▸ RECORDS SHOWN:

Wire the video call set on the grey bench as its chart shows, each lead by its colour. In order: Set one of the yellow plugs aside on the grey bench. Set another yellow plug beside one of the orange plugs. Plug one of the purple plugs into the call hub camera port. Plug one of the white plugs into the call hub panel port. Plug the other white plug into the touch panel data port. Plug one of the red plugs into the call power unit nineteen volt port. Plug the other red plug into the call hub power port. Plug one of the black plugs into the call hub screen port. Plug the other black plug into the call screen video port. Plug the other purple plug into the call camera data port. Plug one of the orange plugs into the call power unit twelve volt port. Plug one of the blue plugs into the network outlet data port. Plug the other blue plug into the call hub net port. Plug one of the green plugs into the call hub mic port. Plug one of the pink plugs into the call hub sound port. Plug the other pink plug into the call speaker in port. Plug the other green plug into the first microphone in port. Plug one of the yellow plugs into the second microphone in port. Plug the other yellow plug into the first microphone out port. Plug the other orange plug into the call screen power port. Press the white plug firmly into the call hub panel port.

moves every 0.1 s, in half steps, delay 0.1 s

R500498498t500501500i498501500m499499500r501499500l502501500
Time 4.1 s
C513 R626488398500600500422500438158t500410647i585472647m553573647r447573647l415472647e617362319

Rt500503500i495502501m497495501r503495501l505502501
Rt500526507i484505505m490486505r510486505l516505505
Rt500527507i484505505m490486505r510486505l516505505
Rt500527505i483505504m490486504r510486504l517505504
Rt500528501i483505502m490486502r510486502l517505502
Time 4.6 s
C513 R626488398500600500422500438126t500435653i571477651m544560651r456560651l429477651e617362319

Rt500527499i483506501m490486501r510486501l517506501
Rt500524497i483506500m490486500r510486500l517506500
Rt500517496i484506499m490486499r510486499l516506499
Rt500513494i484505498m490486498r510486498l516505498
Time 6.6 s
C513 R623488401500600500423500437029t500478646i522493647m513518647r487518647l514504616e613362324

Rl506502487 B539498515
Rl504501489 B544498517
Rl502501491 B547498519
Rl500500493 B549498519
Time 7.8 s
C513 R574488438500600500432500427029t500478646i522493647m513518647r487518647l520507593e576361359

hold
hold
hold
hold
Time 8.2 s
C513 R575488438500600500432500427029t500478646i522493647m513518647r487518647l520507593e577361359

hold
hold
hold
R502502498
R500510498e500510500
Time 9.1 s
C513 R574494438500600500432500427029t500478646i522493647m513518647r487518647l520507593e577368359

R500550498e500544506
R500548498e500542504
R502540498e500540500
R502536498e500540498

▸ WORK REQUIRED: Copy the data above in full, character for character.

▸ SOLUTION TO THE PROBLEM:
Wire the video call set on the grey bench as its chart shows, each lead by its colour. In order: Set one of the yellow plugs aside on the grey bench. Set another yellow plug beside one of the orange plugs. Plug one of the purple plugs into the call hub camera port. Plug one of the white plugs into the call hub panel port. Plug the other white plug into the touch panel data port. Plug one of the red plugs into the call power unit nineteen volt port. Plug the other red plug into the call hub power port. Plug one of the black plugs into the call hub screen port. Plug the other black plug into the call screen video port. Plug the other purple plug into the call camera data port. Plug one of the orange plugs into the call power unit twelve volt port. Plug one of the blue plugs into the network outlet data port. Plug the other blue plug into the call hub net port. Plug one of the green plugs into the call hub mic port. Plug one of the pink plugs into the call hub sound port. Plug the other pink plug into the call speaker in port. Plug the other green plug into the first microphone in port. Plug one of the yellow plugs into the second microphone in port. Plug the other yellow plug into the first microphone out port. Plug the other orange plug into the call screen power port. Press the white plug firmly into the call hub panel port.

moves every 0.1 s, in half steps, delay 0.1 s

R500498498t500501500i498501500m499499500r501499500l502501500
Time 4.1 s
C513 R626488398500600500422500438158t500410647i585472647m553573647r447573647l415472647e617362319

Rt500503500i495502501m497495501r503495501l505502501
Rt500526507i484505505m490486505r510486505l516505505
Rt500527507i484505505m490486505r510486505l516505505
Rt500527505i483505504m490486504r510486504l517505504
Rt500528501i483505502m490486502r510486502l517505502
Time 4.6 s
C513 R626488398500600500422500438126t500435653i571477651m544560651r456560651l429477651e617362319

Rt500527499i483506501m490486501r510486501l517506501
Rt500524497i483506500m490486500r510486500l517506500
Rt500517496i484506499m490486499r510486499l516506499
Rt500513494i484505498m490486498r510486498l516505498
Time 6.6 s
C513 R623488401500600500423500437029t500478646i522493647m513518647r487518647l514504616e613362324

Rl506502487 B539498515
Rl504501489 B544498517
Rl502501491 B547498519
Rl500500493 B549498519
Time 7.8 s
C513 R574488438500600500432500427029t500478646i522493647m513518647r487518647l520507593e576361359

hold
hold
hold
hold
Time 8.2 s
C513 R575488438500600500432500427029t500478646i522493647m513518647r487518647l520507593e577361359

hold
hold
hold
R502502498
R500510498e500510500
Time 9.1 s
C513 R574494438500600500432500427029t500478646i522493647m513518647r487518647l520507593e577368359

R500550498e500544506
R500548498e500542504
R502540498e500540500
R502536498e500540498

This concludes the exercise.